学生街には、夏休み、冬休み、春休みなどを加えると、年間約4ヶ月前後に及ぶ人口の季節的な変動があります。1年のうち、3分の1は過疎状態になる可能性が高く、加えて、これからは少子化の影響で学生数自体に減少することも明らかです。
学生街の商店の中には、学生の休みに合わせて店を閉めて、他の店でアルバイトやパートタイマーとして働いている人も存在します。但し学生街といっても、住宅地域に隣接していたりする場合はこの限りではありません。

1年のうち、3分の1は過疎状態となる学生街とは正反対の考え方に、1年の3分の1しか開業しないスキー場等の近隣やスキー場の中での開業があります。これは、 「スキーの季節だけ開業し、外傷性の患者だけを対象に短期間のみ開業する。」 という考えです。
しかしながら、 「外傷性のものに対する施術の勉強のため」 というのならば話は別ですが、多くの患者を期待して 「短期間に勝負」 と考えているのであれば、この考え方は間違っているといえます。
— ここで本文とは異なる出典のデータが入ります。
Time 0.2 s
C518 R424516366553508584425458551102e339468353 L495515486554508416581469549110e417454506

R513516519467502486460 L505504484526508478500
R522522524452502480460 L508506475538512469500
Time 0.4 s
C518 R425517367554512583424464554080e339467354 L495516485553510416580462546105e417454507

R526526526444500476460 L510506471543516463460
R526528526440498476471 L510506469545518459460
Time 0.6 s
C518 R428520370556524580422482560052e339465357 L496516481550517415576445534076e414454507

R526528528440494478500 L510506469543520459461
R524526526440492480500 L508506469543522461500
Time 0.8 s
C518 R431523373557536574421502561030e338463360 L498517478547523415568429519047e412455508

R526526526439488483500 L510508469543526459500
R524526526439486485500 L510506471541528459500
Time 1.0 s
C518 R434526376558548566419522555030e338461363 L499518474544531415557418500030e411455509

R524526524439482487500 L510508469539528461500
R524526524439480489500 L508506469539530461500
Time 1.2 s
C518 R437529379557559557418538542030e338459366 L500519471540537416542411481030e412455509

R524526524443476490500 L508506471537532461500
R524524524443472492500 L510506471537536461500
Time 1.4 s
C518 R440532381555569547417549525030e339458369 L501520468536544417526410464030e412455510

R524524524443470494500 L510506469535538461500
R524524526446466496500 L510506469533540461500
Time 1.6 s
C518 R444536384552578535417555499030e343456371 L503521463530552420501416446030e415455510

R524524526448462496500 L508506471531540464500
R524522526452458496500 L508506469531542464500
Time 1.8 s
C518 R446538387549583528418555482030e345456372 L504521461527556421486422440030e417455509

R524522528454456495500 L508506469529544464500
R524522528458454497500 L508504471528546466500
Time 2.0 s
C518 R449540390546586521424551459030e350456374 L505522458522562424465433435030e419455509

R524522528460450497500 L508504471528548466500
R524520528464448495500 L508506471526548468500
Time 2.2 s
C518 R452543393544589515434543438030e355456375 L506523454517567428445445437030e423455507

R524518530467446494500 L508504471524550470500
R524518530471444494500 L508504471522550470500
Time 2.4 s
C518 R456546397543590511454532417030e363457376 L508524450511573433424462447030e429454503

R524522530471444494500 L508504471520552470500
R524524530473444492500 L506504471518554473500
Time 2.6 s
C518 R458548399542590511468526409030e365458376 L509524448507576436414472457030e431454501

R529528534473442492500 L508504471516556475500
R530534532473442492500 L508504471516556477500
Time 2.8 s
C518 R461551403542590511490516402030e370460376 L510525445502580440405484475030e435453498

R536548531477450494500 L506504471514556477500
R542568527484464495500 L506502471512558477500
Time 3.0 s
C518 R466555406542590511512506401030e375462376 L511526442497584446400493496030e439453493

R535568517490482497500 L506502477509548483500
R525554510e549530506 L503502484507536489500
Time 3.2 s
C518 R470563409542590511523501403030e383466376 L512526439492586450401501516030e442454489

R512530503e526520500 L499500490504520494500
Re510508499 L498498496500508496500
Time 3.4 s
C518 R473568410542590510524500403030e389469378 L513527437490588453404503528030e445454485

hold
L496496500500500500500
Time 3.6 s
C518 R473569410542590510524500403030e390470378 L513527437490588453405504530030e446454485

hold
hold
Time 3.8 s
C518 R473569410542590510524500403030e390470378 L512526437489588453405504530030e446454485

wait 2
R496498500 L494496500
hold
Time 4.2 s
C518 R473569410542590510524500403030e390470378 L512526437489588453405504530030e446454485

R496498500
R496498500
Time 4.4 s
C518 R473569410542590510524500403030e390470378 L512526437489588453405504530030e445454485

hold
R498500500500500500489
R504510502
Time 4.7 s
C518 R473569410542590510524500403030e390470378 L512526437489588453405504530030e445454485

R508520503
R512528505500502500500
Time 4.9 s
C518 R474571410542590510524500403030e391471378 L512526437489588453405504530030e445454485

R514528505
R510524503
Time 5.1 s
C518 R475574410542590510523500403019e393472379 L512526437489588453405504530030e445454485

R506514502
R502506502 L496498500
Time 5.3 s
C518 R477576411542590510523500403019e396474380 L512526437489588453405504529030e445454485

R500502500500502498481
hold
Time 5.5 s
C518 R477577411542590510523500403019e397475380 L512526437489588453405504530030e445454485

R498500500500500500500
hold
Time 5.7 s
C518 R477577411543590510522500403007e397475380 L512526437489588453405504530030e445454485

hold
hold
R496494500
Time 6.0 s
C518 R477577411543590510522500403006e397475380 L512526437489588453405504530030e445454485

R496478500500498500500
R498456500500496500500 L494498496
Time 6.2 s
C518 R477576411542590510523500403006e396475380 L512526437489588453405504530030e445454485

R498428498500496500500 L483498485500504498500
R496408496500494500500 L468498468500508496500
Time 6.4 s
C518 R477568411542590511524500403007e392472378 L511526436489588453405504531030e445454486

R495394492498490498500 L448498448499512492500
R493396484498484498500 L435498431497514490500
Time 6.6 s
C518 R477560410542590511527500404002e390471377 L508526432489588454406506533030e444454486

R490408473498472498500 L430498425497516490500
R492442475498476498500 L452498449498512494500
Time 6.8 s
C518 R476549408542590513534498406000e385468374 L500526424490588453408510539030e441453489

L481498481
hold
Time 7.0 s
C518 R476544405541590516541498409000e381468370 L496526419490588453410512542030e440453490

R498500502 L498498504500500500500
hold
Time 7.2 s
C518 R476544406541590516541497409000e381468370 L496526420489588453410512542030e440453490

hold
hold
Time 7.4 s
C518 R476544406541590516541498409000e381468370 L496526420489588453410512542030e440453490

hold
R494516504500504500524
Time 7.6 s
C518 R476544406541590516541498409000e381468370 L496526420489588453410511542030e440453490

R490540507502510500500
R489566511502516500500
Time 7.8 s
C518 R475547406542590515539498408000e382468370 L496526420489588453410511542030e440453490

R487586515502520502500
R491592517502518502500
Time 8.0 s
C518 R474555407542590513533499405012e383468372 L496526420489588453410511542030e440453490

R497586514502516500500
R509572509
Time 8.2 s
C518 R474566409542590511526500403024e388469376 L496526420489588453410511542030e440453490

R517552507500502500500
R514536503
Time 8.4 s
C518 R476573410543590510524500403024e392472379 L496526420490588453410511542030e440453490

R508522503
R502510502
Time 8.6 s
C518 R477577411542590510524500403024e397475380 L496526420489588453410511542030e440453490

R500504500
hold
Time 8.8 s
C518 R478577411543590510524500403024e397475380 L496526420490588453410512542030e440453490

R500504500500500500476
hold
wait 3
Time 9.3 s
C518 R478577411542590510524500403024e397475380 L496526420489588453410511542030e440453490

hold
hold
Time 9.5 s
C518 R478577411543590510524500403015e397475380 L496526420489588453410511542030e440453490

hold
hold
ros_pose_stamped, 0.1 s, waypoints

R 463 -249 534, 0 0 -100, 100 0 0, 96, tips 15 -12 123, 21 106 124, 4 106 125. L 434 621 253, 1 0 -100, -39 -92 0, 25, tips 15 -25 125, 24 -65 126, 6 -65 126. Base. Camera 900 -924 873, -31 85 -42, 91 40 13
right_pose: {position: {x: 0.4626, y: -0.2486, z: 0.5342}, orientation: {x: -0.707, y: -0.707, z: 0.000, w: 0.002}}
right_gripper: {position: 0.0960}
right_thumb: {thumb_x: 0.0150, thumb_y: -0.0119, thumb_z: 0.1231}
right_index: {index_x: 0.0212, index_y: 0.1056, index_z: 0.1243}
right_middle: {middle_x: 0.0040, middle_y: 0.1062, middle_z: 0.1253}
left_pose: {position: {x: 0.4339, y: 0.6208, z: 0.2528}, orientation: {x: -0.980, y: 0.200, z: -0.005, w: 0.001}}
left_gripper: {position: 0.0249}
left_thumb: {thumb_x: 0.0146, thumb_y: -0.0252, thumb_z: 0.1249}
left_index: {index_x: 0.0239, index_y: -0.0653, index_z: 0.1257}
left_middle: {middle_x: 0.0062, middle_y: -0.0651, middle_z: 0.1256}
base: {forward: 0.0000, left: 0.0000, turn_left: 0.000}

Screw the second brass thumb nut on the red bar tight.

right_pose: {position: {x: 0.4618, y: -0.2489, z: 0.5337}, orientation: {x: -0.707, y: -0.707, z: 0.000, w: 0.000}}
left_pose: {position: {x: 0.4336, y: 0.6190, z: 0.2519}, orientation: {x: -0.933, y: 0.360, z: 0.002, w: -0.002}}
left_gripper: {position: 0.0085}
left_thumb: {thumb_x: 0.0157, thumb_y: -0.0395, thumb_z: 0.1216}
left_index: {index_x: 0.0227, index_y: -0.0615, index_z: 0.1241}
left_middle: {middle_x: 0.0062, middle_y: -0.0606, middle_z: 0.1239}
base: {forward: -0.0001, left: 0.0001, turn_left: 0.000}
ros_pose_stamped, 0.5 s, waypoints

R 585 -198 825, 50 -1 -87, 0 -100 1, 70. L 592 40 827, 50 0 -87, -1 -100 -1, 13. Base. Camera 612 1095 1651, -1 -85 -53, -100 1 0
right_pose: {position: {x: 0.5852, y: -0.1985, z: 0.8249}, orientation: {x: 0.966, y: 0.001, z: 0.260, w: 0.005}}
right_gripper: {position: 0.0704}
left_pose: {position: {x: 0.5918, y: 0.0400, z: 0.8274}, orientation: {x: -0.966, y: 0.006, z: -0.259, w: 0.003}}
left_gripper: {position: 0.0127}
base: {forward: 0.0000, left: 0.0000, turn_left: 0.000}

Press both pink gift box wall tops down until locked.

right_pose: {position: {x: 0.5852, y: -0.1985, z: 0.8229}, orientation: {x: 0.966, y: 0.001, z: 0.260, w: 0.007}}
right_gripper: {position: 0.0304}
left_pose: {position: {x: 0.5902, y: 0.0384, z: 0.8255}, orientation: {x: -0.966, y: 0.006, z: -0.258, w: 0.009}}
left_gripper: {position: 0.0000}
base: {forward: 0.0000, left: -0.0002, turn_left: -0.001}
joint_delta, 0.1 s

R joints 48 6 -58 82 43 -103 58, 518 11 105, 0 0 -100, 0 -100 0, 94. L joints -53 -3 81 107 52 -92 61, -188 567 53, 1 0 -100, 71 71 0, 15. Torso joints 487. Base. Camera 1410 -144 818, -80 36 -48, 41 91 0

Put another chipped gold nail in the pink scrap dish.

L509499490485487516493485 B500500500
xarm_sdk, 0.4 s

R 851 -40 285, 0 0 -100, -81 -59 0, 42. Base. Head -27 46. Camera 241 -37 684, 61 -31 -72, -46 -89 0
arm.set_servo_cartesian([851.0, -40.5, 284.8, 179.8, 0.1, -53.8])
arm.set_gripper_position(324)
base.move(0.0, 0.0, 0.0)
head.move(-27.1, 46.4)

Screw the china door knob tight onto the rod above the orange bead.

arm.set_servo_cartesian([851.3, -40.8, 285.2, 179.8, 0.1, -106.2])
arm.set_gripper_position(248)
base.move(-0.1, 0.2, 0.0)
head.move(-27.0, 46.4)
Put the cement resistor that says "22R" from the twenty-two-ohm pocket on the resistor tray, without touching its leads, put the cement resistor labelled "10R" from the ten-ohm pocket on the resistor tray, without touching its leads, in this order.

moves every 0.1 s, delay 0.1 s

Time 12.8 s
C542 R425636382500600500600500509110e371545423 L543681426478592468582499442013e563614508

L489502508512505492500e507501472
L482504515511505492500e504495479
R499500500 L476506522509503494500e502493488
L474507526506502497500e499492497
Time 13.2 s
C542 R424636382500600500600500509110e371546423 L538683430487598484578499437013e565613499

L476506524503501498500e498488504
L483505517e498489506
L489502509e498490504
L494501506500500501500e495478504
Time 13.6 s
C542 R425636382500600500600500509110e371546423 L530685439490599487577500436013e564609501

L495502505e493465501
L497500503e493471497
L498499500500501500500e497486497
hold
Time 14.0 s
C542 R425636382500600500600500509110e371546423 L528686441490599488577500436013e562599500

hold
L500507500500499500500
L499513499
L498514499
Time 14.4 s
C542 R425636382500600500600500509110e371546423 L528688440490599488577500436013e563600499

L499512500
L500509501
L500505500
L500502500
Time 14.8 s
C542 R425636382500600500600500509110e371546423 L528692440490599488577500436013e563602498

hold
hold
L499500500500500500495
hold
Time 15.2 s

一昔前であるならば、スキー等の冬季のスポーツで怪我をする人も結構いらっしゃいました。昔のスキー靴では、足首の捻挫等の事故が発生しやすかったのです。しかし、昨今のスポーツギアは、設計段階から怪我の回避と運動性能の両方に同等の重点が置かれていますので、怪我の発生率は著しく下がっています。
このようなスポーツギアを着用した上での怪我の場合は、ほとんどが入院を必要とする状況となりますので、以前のように冬季だけの治療院は成り立たなくなっています。